For the purposes of this subsection, the term “income-based approach” shall include the use of direct capitalization methodology and computed by dividing the net operating income of the parcel of property by an appropriate capitalization rate not to exceed the average of the current market data available in the county of said parcel of property. Federal and state tax credits or other subsidies shall not be used when calculating the capitalization rate. Upon expiration of a land use restriction agreement, such parcel of property shall no longer be subject to this subsection.
Complainant failed to meet its burden of proof to present substantial and persuasive evidence to qualify for exemption. Complainant’s failure to prove any single element is sufficient for denial of exemption. See, Westwood Partnership v. Gogarty, 103 S.W.3d 152 (Mo. App. E.D. 2003); Daly v. P. D. George Co., 77 S.W.3d 645 (Mo. App. E.D. 2002); Reeves v. Snider, 115 S.W.3d 375 (Mo. App.
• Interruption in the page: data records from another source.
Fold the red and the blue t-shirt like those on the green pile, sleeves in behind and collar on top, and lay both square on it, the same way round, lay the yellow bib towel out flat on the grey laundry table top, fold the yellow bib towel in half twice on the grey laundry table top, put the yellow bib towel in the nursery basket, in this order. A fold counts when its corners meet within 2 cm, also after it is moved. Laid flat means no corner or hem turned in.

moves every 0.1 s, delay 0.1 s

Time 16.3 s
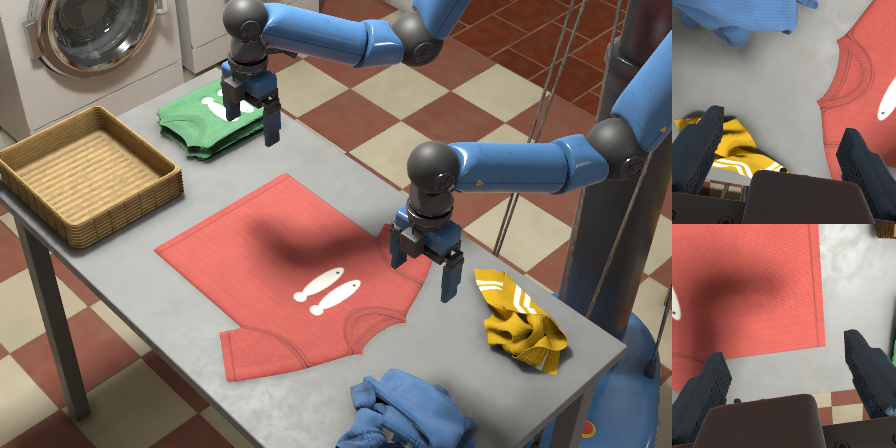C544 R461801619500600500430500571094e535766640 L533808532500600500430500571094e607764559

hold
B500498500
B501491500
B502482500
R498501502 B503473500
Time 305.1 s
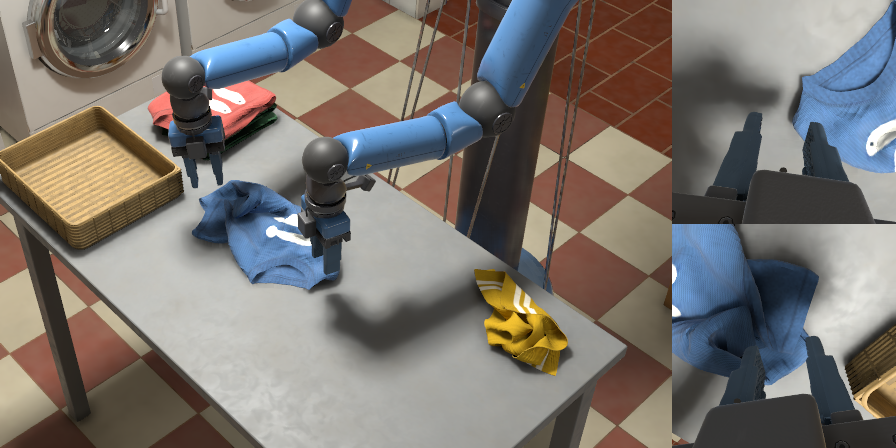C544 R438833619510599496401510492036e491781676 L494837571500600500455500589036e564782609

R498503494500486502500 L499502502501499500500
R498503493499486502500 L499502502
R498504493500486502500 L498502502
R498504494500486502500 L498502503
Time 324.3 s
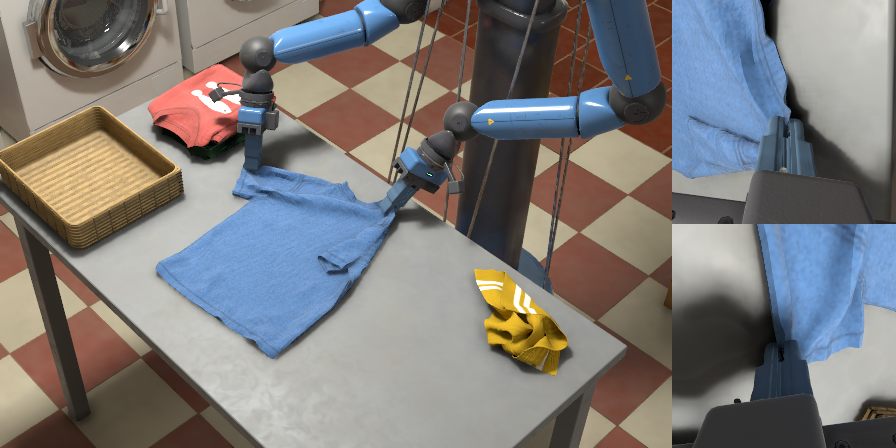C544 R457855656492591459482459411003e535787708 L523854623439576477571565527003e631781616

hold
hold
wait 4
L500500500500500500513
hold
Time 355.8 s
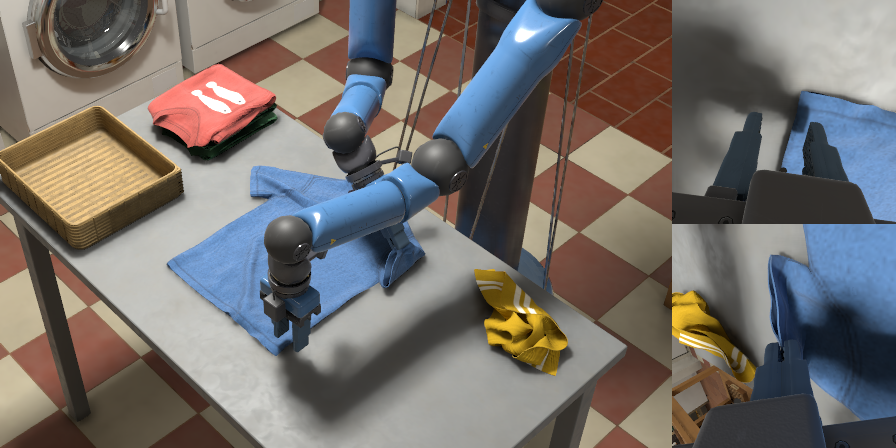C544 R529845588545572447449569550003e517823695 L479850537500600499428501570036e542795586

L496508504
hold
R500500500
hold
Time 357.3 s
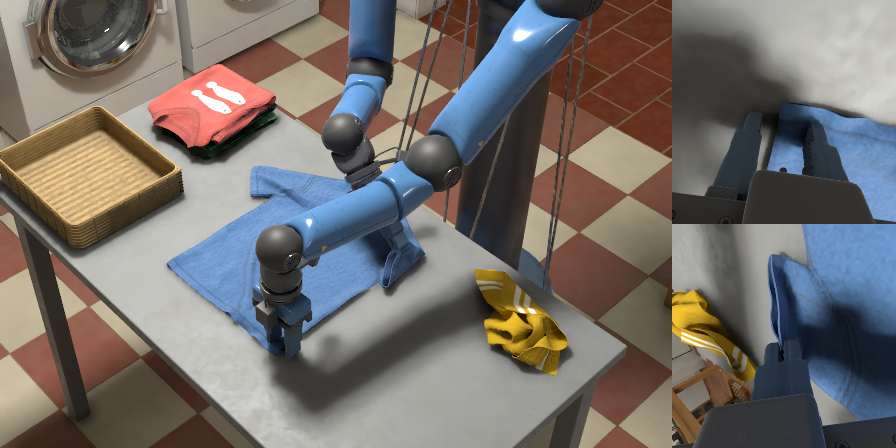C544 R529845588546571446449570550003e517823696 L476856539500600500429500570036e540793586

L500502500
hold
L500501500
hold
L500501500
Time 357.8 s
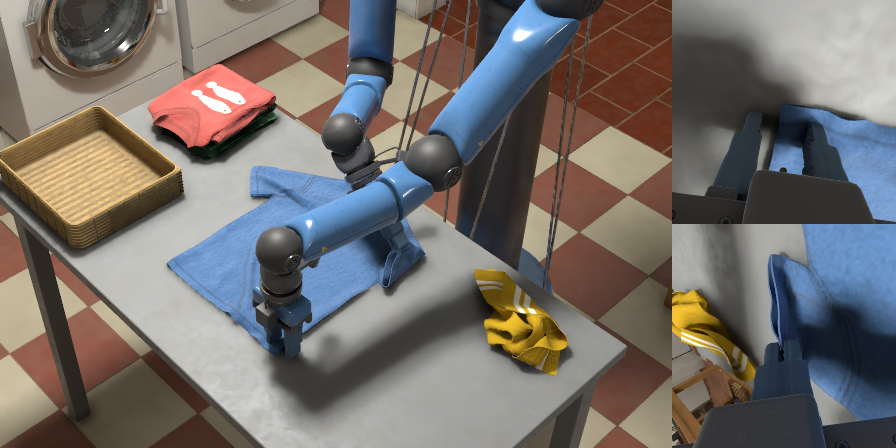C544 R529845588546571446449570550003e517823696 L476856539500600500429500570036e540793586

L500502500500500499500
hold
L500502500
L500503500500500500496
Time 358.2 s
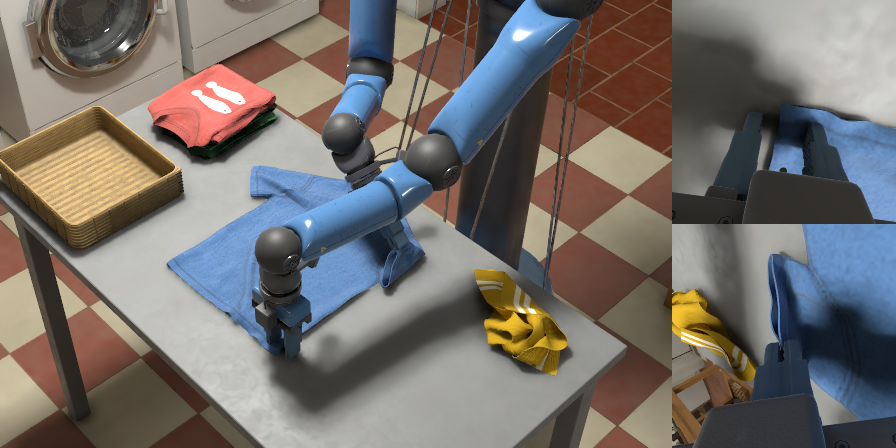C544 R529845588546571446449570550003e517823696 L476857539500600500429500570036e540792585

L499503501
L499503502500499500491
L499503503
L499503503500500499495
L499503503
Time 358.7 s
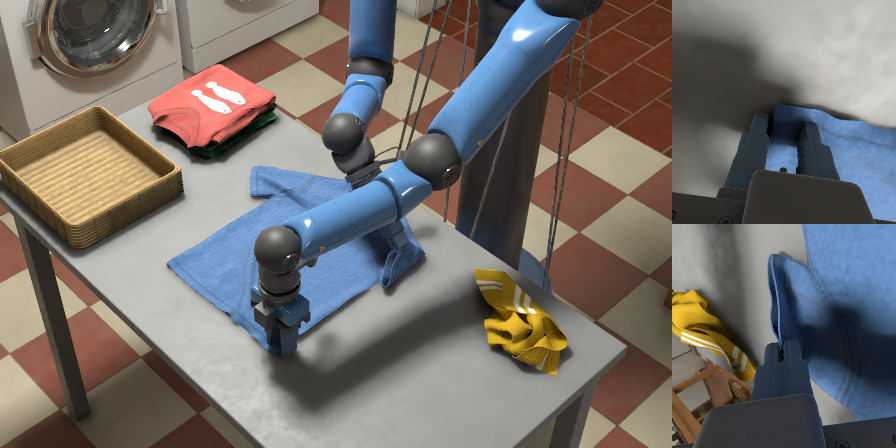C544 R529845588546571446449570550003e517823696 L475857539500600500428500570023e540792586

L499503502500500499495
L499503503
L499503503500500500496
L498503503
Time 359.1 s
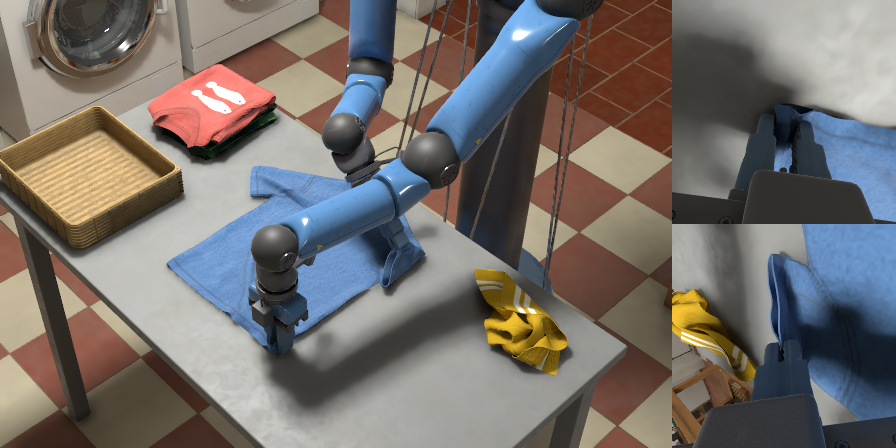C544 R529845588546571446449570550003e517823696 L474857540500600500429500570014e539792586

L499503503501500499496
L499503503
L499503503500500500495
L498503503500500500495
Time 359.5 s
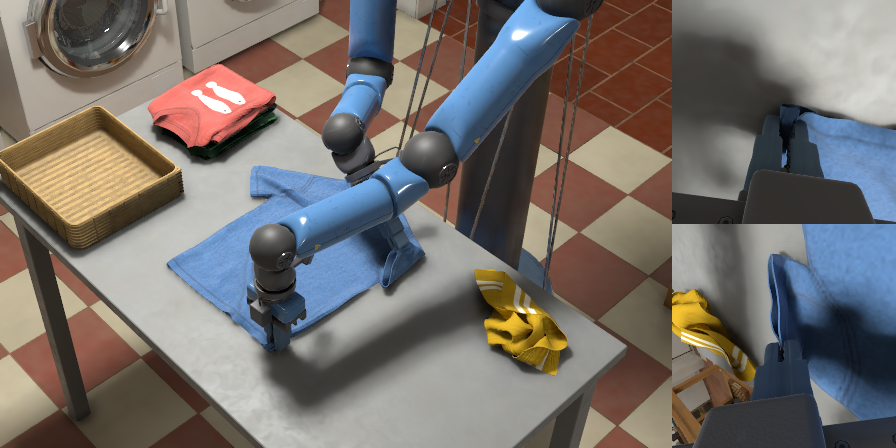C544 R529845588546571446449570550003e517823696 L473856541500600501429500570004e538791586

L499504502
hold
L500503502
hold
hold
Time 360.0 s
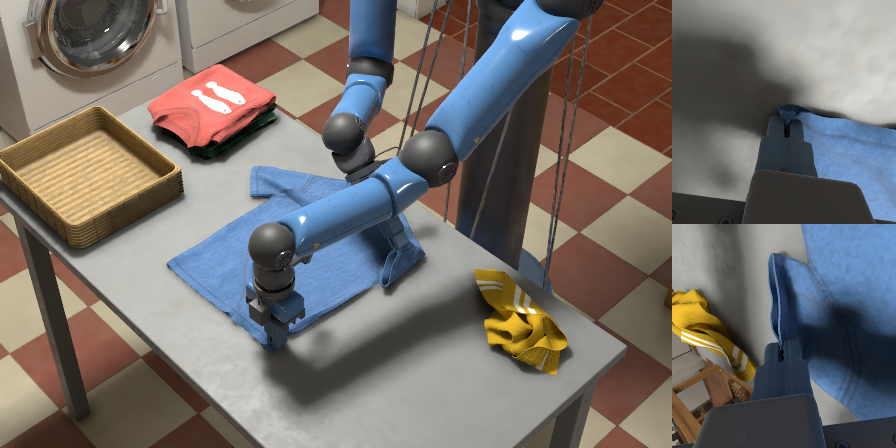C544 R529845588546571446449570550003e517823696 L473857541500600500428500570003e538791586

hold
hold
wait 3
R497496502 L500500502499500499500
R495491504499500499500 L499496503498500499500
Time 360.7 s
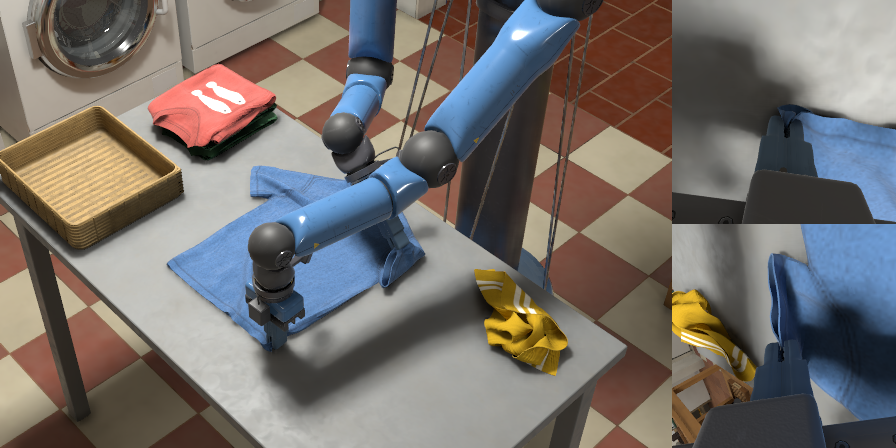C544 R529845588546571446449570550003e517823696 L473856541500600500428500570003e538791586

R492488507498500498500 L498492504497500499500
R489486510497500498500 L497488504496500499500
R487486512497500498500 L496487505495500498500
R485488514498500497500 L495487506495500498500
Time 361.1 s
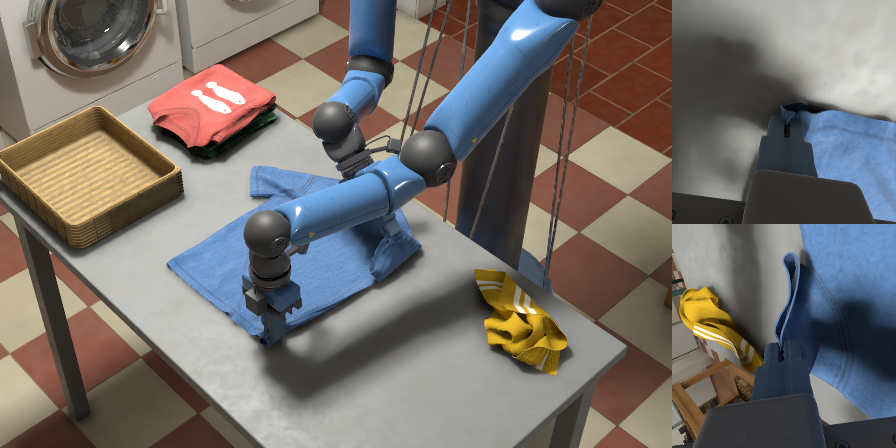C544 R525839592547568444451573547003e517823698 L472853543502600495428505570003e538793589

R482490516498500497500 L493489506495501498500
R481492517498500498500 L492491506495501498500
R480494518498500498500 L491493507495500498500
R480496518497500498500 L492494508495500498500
S.D. 2003); Industrial Development Authority of Kansas City v. State Tax Commission of Missouri, 804 S.W.2d 387, 392 (Mo. App. 1991). Consequently, Complainant is denied exempt status for ad valorem tax purposes.
The assessed valuation for the subject property as determined by the Board of Equalization for Clay County for the subject tax day is AFFIRMED.
Application for Review
A party may file with the Commission an application for review of this decision within thirty days of the mailing date set forth in the Certificate of Service for this Decision. The application shall contain specific facts or law as grounds upon which it is claimed the decision is erroneous. Said application must be in writing addressed to the State Tax Commission of Missouri, P.O. Box 146, Jefferson City, MO 65102-0146, and a copy of said application must be sent to each person at the address listed below in the certificate of service.
Failure to state specific facts or law upon which the application for review is based will result in summary denial. Section 138.432, RSMo
The Collector of Clay County, as well as the collectors of all affected political subdivisions therein, shall continue to hold the disputed taxes pending the possible filing of an Application for Review, unless said taxes have been disbursed pursuant to a court order under the provisions of Section 139.031.8, RSMo.
Any Finding of Fact which is a Conclusion of Law or Decision shall be so deemed. Any Decision which is a Finding of Fact or Conclusion of Law shall be so deemed.
SO ORDERED this 14th day of March, 2017.
STATE TAX COMMISSION OF MISSOURI
Senior Hearing Officer
Certificate of Service
I hereby certify that a copy of the foregoing has been sent electronically or mailed postage prepaid this 14th day of March, 2017, to: Complainants(s) counsel and/or Complainant, the County Assessor and/or Counsel for Respondent and County Collector.